The drive system can synchronize with the response system by the scaling factor in the traditional projective synchronization. This paper proposes a novel adaptive hybrid dislocated synchronization with uncertain parameters scheme for chaos synchronization using the Lyapunov stability theory. The drive system is synchronized by the sum of hybrid dislocated state variables for the response system. By designing effective hybrid dislocated adaptive controller and hybrid dislocated adaptive law of the parameters estimation, we investigate the synchronization of two identical memristor chaotic oscillator systems and two different memristor chaotic oscillator systems with uncertain parameters. Finally, the numerical simulation examples are provided to show the effectiveness of our method.

#### 1. Introduction

A chaotic system has complex dynamical behaviors that possess some special features such as being extremely sensitive to tiny variations of initial conditions and having bounded trajectories in the phase space with a positive leading Lyapunov exponent and so on. Pecora and Carroll [1] have realized chaos synchronization in 1990, many types of synchronization methods have been investigated in the past 10 years. Based on the Lyapunov stability theory, some kinds of synchronization have been intensively studied and a lot of theoretical results have been obtained, such as complete synchronization [1], partial synchronization [2], anti-synchronization [3], generalized synchronization [4–7], phase synchronization [8], anti-phase synchronization [9], lag synchronization [10], projective synchronization [11–14], time scale synchronization [15], combination synchronization [16–19], and compound synchronization [20]. In this period, several theoretical methods have been developed to realize chaos synchronization such as OGY method [21], feedback control method [22–24], active control method [25], backstepping method [26], adaptive control method [27], sliding mode control method [28], impulsive control method [29, 30], coupling control method [31], and observer control method [32], and so on.

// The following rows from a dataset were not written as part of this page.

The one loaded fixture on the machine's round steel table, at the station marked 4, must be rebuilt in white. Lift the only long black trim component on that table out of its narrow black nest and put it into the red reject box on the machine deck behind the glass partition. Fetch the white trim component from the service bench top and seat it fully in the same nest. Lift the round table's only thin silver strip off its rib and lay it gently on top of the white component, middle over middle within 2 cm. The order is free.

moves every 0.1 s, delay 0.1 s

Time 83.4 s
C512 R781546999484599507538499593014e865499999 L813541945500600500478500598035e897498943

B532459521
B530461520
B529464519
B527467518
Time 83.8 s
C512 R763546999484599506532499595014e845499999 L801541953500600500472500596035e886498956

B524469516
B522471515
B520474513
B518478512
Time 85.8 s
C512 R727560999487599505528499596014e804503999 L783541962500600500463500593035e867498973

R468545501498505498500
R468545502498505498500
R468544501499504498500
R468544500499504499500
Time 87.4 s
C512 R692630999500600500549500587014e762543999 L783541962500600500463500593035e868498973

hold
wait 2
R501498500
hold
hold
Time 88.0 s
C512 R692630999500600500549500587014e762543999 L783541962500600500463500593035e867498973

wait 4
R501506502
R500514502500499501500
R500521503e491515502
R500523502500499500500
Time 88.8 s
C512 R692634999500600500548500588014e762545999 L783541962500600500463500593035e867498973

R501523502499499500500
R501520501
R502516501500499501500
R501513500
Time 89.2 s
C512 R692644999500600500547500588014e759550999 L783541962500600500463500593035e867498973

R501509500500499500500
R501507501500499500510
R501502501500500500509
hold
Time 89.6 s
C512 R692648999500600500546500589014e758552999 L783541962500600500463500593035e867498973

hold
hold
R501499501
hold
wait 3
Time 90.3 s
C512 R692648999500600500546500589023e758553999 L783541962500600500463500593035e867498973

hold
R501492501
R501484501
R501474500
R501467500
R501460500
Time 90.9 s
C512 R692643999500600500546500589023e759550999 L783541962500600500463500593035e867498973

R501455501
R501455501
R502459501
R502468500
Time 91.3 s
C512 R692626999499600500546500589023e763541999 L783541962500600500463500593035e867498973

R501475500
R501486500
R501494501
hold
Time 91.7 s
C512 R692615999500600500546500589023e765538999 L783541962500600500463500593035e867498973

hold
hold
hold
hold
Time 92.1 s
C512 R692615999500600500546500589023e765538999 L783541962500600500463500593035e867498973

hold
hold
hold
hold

In recent years, projective synchronization received many attractions, which characterizes that the state vectors of synchronized systems become proportional with a scaling factor. Mainieri and Rehacek have studied projective synchronization in coupled partially linear chaotic systems such as the Lorenz system [11]. Projective synchronization in general class of chaotic systems including nonpartially-linear chaotic system has been achieved with nonlinear observer control [33]. More recently, a new synchronization method referred to as “modified projective synchronization” has been proposed in [34, 35], where the chaotic systems can synchronize up to a constant scaling matrix. The above projective synchronization is confined to three-dimensional chaotic systems, the projective synchronization problem for a class of four-dimensional chaotic systems is concerned [36, 37].

The above methods realize the projective synchronization whose scaling factor is a constant or a function for the corresponding state variable. Xu et al. has realized the general hybrid projective dislocated synchronization between two chaotic nonlinear systems, which includes complete dislocated synchronization, dislocated antisynchronization, and projective dislocated synchronization as its special items [38]. The transmitted signals are such complex and unpredictable that they may have stronger antiattack ability and antitranslated capability than that transmitted by the usual transmission model. In our paper, the drive system is synchronized by the sum of hybrid dislocated state variables for the response system. What is more, the memristor chaotic oscillator system is a new four-dimensional (4D) autonomous chaotic system and can produce novel rich and complex dynamic activities, which is different from the traditional chaotic systems for the unique memory of the memristor initial state. Motivated by the existing works, we focus on not only the identification of parameters but also the novel adaptive hybrid dislocated control synchronization.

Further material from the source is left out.